Qu’est-ce que la prime de vacances ?

La prime de vacances est une somme versée par l’employeur à ses salariés avant leur départ en congés annuels. Elle constitue un complément de salaire soumis aux cotisations sociales et à l’impôt sur le revenu. Elle n’est pas prévue par le Code du travail mais peut être rendue obligatoire par une convention collective, un accord d’entreprise ou un usage établi.

La prime de vacances est-elle obligatoire en France ?

Non, pas de manière universelle. Elle devient obligatoire uniquement si elle est prévue par une convention collective (comme Syntec ou BTP), un accord d’entreprise, un contrat de travail ou constitue un usage d’entreprise (versement régulier, constant et général sur plusieurs années).

Quelles sont les conventions collectives qui prévoient une prime de vacances ?

Les principales conventions collectives prévoyant une prime de vacances en France sont : la convention Syntec (bureaux d’études techniques), le BTP (bâtiment et travaux publics), l’hôtellerie-restauration (HCR), et certaines branches industrielles. Les conditions et montants varient selon chaque convention.

Comment est calculée la prime de vacances Syntec ?

Sous la convention Syntec, la prime de vacances correspond au minimum à 10 % de la masse globale des indemnités de congés payés de tous les salariés de l’entreprise, calculée sur la période du 1er juin N-1 au 31 mai N. Elle est obligatoire pour tous les salariés, sans condition d’ancienneté.

Quand est versée la prime de vacances ?

La prime de vacances est généralement versée entre mai et juillet, avant le départ en congés d’été. Pour les entreprises relevant de la convention Syntec, au moins une partie doit être versée entre le 1er mai et le 31 octobre.

La prime de vacances est-elle imposable ?

Oui. La prime de vacances est soumise aux cotisations sociales et à l’impôt sur le revenu. Elle figure sur la fiche de paie et doit être déclarée comme revenu.

Que faire de sa prime de vacances si les vacances sont déjà payées ?

Si votre prime de vacances arrive alors que vos vacances sont déjà financées, elle constitue une somme libre. Plusieurs options existent : la placer sur un livret A (1,5 % au 1er février 2026), investir dans l’assurance-vie ou envisager un investissement dans l’économie réelle via des plateformes de financement participatif agréées AMF comme MiiMOSA, qui propose des projets agricoles et alimentaires français avec des rendements annuels moyens autour de 6,5 %.

Peut-on investir sa prime de vacances ?

Oui. Des plateformes comme MiiMOSA permettent d’investir dans des projets agricoles, alimentaires et énergétiques français dès 50 €. Le mécanisme repose sur un prêt rémunéré à un porteur de projet, avec des taux d’intérêt généralement compris entre 4 % et 10 % par an.
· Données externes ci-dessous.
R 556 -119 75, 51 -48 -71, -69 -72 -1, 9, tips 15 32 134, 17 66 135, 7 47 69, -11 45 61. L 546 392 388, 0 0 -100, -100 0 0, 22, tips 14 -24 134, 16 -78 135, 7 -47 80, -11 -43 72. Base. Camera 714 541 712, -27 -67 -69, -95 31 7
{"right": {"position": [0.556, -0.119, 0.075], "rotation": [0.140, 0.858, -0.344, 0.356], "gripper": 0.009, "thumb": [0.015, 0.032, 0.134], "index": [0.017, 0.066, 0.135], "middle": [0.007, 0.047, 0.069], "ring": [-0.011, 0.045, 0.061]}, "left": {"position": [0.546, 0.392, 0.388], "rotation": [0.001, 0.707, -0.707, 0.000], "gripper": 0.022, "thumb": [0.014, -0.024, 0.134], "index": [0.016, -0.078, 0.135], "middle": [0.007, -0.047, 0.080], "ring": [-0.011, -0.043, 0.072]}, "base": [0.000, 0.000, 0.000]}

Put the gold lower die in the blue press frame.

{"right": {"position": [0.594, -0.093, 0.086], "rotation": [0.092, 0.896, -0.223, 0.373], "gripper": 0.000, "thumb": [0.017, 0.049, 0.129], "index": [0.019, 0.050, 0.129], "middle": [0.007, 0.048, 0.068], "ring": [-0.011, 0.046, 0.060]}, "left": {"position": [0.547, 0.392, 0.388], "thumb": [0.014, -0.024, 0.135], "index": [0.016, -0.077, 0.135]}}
MiiMOSA est agréée Prestataire de Services de Financement Participatif par l’AMF.

Quelle différence entre prime de vacances et chèques-vacances ?

La prime de vacances est une somme d’argent versée directement sur le bulletin de paie, soumise à charges et à impôt. Les chèques-vacances sont des titres de paiement, attribués par le CSE ou l’employeur, utilisables pour financer des dépenses touristiques spécifiques. Les deux dispositifs peuvent coexister.
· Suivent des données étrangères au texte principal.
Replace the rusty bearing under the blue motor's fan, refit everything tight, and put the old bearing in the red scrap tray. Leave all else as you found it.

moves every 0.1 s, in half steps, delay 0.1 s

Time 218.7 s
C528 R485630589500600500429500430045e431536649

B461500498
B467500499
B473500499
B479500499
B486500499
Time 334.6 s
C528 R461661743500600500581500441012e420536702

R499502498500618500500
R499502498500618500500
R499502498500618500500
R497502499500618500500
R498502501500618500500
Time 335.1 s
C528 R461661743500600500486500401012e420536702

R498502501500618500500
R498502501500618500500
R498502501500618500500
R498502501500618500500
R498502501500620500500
Mon employeur peut-il supprimer la prime de vacances d’usage ?

Non, pas unilatéralement. Si la prime de vacances constitue un usage d’entreprise, c’est-à-dire un avantage versé de façon générale, constante et fixe depuis plusieurs années, l’employeur doit respecter une procédure formelle de dénonciation, avec information préalable des salariés et des représentants du personnel.


⚠️ Avertissement : Investir comporte des risques, notamment de perte partielle ou totale du capital. Les performances passées ne préjugent pas des performances futures.